雑感


  【 ジェイ教育セミナー西飾磨校 淡井 】


夏至に入りました。いかがお過ごしでしょうか。私はといえば、この時節が苦手です。旬の実山椒の佃煮を食べて、心身ともにピリッとしたいと思います。

さて、最近私が読み進めている本の一つに、『最後の防衛線 危機と日本銀行』(中曽宏著)があります。これを購入した動機は主に2つです。まずは中学3年生対象の「社会特訓」の授業に生かせればと考えたことです。次に、金融危機を扱う本は面白いものが多いのです。たとえば、『リーマン・ショック・コンフィデンシャル』、『IMF』、『ガイトナー回顧録』、『1997年-世界を変えた金融危機』などどれも面白いものでした。

そこで、先ほどの本についてですが、中曽宏氏は日本銀行の担当者の1人として、バブル経済後の金融危機に臨みます。その危機に対処するのに、10兆円かかると日本銀行は予想します。しかし実際は100兆円以上かかることになりました。この誤算の原因は何だったのか。「楽観的な見通し」という言葉が筆者によって語られます。すなわち、待てばそのうち事態は好転するのではという当事者たちの希望的観測がありました。それだけが理由でないとしても、対処が後手になり、費用も膨らみました。同時に、長期の不景気にもつながっていったのでした。
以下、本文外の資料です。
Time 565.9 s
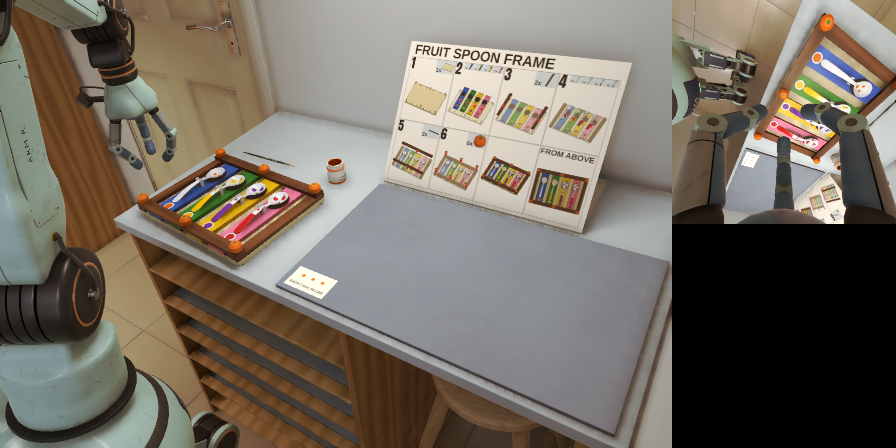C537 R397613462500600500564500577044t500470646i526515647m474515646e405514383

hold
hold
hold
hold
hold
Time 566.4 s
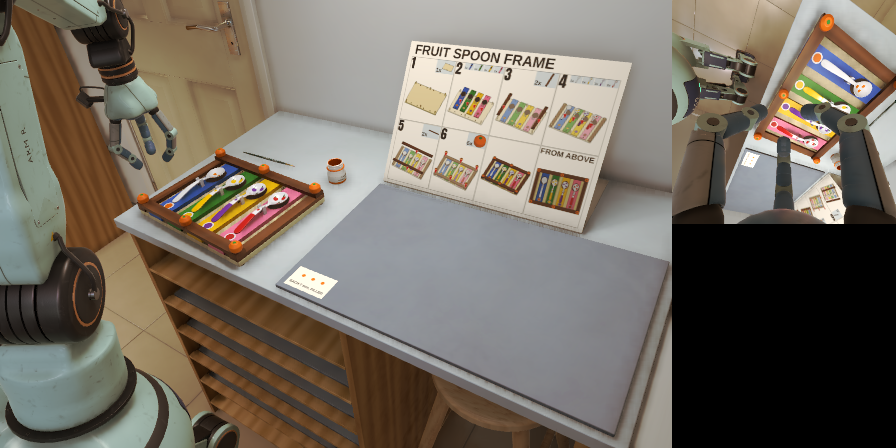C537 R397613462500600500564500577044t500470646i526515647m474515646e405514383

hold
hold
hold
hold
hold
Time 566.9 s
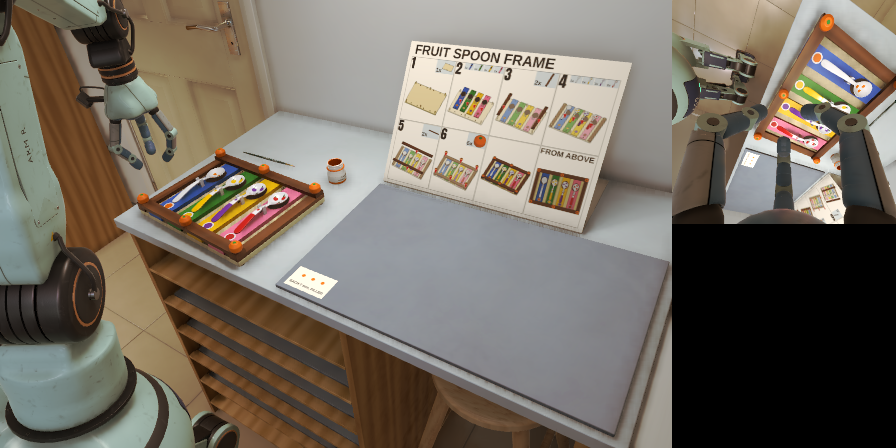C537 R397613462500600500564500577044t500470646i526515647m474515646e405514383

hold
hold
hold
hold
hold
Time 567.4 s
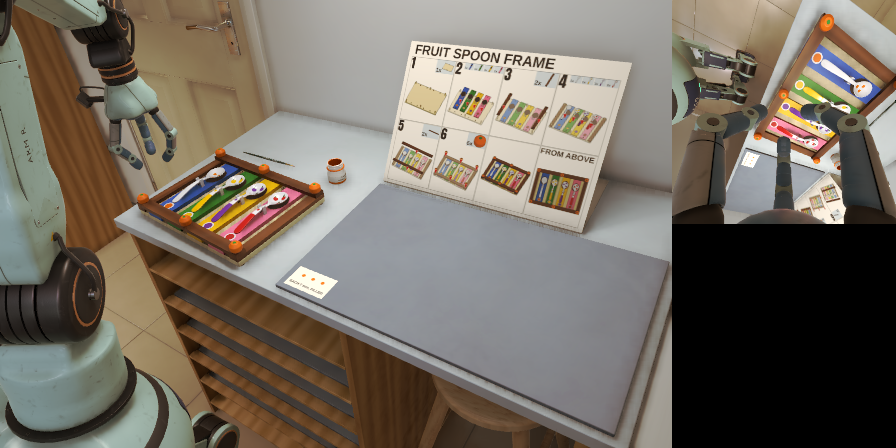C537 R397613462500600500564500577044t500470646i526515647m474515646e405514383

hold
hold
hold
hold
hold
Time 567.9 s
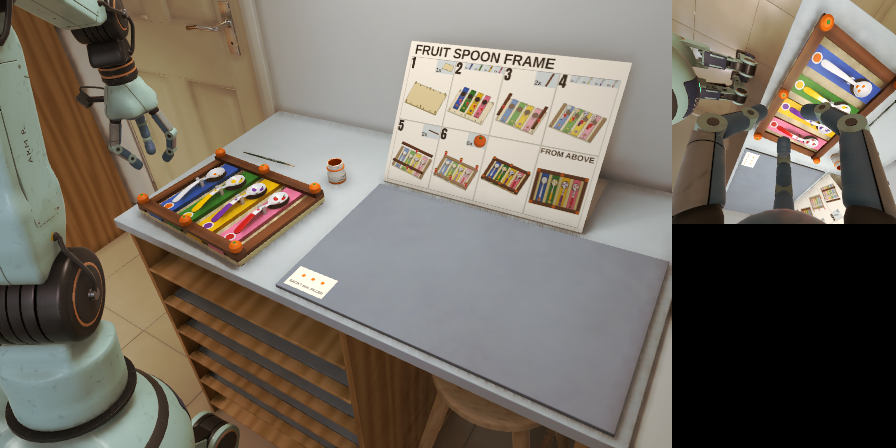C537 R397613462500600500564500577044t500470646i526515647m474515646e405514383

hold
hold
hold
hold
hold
この希望的観測というのは、個人の生活にも顔をのぞかせるものではないでしょうか。たとえば、「今理解できなくても(そのうち分かる)。」あるいは、「今やらなくても(そのうちやるさ)。」といった具合です。これは未来の自分への希望的観測です。ただ、私の経験上、未来の自分はあてになりません。みなさんはどうでしょうか。未来の自分に期待しすぎないことが大事かと思います。そうではなく、今の自分が行動を開始しないと最悪の場合どうなるか。逆に、今の自分が行動すると、未来の自分に何を与えられそうか。この2点に注意すれば、この夏が有意義なものになるかと思います。(私もさっそく仕事にかかります。)